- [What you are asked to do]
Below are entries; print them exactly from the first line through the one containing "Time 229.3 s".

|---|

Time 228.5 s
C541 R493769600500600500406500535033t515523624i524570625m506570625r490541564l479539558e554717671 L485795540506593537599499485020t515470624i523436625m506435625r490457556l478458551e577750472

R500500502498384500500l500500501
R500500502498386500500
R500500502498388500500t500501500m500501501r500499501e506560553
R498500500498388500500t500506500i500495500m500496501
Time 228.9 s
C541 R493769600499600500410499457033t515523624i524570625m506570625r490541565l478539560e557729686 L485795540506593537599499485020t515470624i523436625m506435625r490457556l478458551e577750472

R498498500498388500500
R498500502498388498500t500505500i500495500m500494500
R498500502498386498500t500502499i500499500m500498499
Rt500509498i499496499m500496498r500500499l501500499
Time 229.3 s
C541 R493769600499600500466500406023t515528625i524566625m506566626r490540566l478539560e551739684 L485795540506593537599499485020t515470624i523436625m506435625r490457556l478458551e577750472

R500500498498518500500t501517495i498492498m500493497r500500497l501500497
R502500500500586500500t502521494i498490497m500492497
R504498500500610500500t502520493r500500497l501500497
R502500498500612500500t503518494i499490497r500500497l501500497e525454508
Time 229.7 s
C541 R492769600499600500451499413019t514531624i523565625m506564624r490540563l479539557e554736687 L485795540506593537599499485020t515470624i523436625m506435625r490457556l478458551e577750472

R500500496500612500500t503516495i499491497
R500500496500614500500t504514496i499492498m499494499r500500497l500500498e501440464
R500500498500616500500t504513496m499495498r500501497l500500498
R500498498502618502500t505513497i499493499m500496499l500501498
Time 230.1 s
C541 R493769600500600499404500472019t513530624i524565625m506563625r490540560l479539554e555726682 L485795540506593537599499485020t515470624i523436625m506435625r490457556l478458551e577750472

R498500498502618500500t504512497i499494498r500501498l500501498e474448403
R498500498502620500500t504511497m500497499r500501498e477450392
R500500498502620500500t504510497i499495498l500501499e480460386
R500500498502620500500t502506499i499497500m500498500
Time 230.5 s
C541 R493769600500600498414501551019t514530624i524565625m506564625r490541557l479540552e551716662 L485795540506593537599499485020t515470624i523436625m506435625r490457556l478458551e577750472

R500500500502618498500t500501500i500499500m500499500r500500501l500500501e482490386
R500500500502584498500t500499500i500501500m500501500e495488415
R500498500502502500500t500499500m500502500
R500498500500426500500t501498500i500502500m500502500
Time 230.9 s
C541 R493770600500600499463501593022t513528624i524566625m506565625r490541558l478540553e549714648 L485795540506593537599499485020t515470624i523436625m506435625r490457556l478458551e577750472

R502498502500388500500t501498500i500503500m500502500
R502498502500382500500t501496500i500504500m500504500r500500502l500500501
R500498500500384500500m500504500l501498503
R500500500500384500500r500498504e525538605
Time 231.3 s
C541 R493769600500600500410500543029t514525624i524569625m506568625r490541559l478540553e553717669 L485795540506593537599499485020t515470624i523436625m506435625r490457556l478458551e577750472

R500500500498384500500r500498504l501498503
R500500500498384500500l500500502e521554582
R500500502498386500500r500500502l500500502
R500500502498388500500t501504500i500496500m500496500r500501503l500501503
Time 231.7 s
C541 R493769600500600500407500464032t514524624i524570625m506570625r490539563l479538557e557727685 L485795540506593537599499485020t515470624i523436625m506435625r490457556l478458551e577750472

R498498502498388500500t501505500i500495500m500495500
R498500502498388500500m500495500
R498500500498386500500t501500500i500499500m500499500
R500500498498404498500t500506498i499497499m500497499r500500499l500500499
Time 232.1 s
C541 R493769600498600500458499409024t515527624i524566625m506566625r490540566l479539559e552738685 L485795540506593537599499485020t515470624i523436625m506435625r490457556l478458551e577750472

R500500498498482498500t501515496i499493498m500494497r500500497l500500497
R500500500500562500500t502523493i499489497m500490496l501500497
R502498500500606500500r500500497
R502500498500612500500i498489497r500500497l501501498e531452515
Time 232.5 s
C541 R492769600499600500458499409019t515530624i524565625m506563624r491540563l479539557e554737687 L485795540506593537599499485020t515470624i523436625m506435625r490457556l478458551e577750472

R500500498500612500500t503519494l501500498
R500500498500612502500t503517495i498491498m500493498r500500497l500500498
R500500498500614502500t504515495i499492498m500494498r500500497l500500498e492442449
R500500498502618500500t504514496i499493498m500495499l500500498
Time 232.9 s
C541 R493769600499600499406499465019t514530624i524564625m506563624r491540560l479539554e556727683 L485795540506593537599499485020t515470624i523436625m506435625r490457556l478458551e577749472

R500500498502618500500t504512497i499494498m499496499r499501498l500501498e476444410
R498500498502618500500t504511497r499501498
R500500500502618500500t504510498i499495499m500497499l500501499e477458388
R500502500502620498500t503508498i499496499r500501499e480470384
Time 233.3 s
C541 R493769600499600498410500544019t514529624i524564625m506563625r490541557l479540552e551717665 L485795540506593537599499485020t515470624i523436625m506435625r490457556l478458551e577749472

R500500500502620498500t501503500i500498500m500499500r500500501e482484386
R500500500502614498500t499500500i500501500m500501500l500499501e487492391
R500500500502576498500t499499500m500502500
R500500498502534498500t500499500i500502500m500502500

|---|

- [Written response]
Time 228.5 s
C541 R493769600500600500406500535033t515523624i524570625m506570625r490541564l479539558e554717671 L485795540506593537599499485020t515470624i523436625m506435625r490457556l478458551e577750472

R500500502498384500500l500500501
R500500502498386500500
R500500502498388500500t500501500m500501501r500499501e506560553
R498500500498388500500t500506500i500495500m500496501
Time 228.9 s
C541 R493769600499600500410499457033t515523624i524570625m506570625r490541565l478539560e557729686 L485795540506593537599499485020t515470624i523436625m506435625r490457556l478458551e577750472

R498498500498388500500
R498500502498388498500t500505500i500495500m500494500
R498500502498386498500t500502499i500499500m500498499
Rt500509498i499496499m500496498r500500499l501500499
Time 229.3 s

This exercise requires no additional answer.